"El destartalado camioncito de los Guevara, héroe de tantas batallas en la calle por la dignidad del sustento, se fue con ellos...".


Casi idéntico a aquel refugio de historias de hace tantos años, está en la esquina, a metros de mi casa. Viví muchos años en este barrio, a unas cuadras de la vieja casa, y por esas cosas del destino la vida me fue arrimando a ella, hoy vivo a pocos metros.


Cuando uno pasa por la puerta se aspira un perfume a cosas idas y lastimadas por la distancia, y suele estallar de su interior una bandada de palomas (¿parientes de las de aquellos años?). Sus sonoros aleteos nos resurgen como palmadas del pasado en nuestros hombros. El sobreviviente portón que fue verde en aquellos tiempos está cerrado a todo. Sus hojas desacomodadas, rengas, son el abrazo de un abuelo cansado, una cargazón de crónicas y ensueños cumplidos. Pero esa renguera no impide que deliciosas melancolías me lleven a los bullicios aquellos y perciba nítido al rústico matrimonio Guevara rodeado de montones de hijos, dejando para la historia el antiguo corralón de carbón y leña amasado con esfuerzo y luchas que sólo ellos conocerían. 


Veo esparcida en el suelo trajinado la carbonilla que siempre me llamó la atención; se me antoja restos de noches de insomnios trituradas, lluvias negras como los dolores.


Todos los muchachos se han ido jóvenes a la epopeya del pasado; muertes apresuradamente enfiladas por las calles de la Villa Zavalla. Veo al Pocho, el mayor, que pasa como todos los días en su antigua bicicleta y su enorme gato negro al hombro, una tierna versión de la compañía para la ceremonia emotiva de los atardeceres.


El portón permanece cerrado, pero no tanto como lo muestran sus hojas; no puede acorralarse así como así el golpeteo de las manos llamando a los Guevara para que nos vendan leña o carbón para el bracero o un asadito; no puede encerrarse al noble gato negro, no sólo porque los gatos salen de noche a pasear leyendas, sino porque llevaba demasiado amor en los hombros del Pocho y eso de ningún modo no se trafica en olvido.

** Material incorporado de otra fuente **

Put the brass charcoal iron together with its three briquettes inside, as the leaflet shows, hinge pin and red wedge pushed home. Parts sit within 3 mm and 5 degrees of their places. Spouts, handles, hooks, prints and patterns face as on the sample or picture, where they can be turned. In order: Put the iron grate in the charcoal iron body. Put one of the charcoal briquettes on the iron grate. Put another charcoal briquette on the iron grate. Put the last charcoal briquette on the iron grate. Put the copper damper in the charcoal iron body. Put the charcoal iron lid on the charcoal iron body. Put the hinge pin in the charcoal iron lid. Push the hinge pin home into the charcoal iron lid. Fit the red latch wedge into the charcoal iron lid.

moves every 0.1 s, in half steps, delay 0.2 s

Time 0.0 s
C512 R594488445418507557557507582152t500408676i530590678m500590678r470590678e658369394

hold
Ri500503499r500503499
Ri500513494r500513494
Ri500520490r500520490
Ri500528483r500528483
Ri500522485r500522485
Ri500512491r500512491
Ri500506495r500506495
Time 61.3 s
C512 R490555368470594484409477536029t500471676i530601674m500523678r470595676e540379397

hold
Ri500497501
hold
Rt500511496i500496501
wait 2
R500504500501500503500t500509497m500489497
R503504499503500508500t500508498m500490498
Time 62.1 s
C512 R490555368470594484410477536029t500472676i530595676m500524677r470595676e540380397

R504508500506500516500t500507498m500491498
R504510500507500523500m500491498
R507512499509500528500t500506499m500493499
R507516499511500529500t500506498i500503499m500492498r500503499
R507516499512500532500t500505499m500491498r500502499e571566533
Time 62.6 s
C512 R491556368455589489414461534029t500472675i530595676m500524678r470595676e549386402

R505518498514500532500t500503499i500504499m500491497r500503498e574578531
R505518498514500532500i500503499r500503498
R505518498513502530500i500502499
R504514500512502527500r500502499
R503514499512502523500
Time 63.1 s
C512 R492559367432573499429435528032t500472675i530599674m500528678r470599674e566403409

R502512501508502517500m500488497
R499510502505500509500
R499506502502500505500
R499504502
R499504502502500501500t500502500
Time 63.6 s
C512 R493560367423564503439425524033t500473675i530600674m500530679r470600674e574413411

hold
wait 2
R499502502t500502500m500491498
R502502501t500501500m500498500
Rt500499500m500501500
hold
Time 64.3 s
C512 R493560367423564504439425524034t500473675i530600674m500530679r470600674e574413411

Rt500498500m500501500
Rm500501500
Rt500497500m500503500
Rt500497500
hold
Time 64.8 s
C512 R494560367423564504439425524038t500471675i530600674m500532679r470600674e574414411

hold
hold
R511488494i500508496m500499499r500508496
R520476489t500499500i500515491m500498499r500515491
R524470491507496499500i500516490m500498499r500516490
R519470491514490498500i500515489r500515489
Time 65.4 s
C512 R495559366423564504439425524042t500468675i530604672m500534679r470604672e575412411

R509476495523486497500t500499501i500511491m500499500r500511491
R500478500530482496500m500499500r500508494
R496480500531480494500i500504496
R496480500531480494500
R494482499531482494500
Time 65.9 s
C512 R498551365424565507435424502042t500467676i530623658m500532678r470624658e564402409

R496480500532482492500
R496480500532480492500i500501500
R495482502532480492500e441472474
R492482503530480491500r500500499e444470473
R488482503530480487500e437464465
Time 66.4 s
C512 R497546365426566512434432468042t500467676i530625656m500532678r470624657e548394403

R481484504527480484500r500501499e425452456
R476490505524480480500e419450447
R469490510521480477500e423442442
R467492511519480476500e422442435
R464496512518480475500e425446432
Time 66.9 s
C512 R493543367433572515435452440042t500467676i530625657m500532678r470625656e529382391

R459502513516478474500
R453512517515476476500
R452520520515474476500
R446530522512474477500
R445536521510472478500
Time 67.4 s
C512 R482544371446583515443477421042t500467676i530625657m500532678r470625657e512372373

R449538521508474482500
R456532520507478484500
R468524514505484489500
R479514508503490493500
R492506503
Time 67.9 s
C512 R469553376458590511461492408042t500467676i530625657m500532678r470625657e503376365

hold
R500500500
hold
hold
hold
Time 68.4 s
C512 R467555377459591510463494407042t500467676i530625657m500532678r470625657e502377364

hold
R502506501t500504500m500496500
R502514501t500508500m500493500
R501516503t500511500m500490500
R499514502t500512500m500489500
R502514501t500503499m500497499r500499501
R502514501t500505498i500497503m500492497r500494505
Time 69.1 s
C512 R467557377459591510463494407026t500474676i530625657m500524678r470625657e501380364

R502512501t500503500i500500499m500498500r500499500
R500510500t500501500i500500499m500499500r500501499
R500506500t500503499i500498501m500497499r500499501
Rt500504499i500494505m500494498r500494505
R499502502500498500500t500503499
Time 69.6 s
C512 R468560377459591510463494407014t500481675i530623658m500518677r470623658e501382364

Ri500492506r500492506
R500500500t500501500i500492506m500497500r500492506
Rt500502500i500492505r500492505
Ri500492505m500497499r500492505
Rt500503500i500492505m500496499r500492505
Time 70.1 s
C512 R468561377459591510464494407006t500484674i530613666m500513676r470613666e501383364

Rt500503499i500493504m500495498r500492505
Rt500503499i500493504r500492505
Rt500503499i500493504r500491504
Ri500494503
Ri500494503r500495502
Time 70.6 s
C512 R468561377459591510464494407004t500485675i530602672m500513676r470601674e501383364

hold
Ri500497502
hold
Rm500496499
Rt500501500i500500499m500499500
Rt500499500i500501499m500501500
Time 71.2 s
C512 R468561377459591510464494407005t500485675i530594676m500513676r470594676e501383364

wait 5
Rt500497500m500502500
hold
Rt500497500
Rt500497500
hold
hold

Cuando falleció el último de los muchachos se me enturbió en los ojos la historia que narro. El destartalado camioncito de los Guevara, héroe de tantas batallas en la calle por la dignidad del sustento, que estacionaban a metros de mi casa, se fue con ellos, ni se cuándo, desapareció en sollozos ocultos con el sonoro ademán del último hermano.


Hay gente que podría asegurar que la calle del corralón tiene menos pájaros. Seguramente. Ha quedado la esquina de Matías Zavalla y San Isidro con la vieja casa al hombro, con la espalda perforada de recuerdos como espinas o a veces refugiada en pequeñas rosas de miel como para no sucumbir entre melancolías.


Deambulando entre la leña y el vacío, rejuntando navidades perdidas y recomponiendo espejos, entreverados en gestos que dejaron a la continuidad de la vida, la familia que habitó el corralón nos mira desde un sitio bello del celeste eterno. 


El viejo camioncito que reinaba orgulloso en cercanías de aquella esquina desde donde miraba la puesta del sol, rengo y mustio, capaz que esté ahí y uno no quiere atragantarse con tanta ausencia. Un hueco sonoro donde yacen imperturbables sombras atropelladas de retumbos y voces amigas, lo recuerda a la vecindad. Todos sabemos que allí hubo mucha vida, y que ese hilo invisible que une lo que alguna vez fue algo en luz ha establecido en el lugar supuestamente vacante una posta de ausencias iluminadas, como para recordarnos que nada es en vano.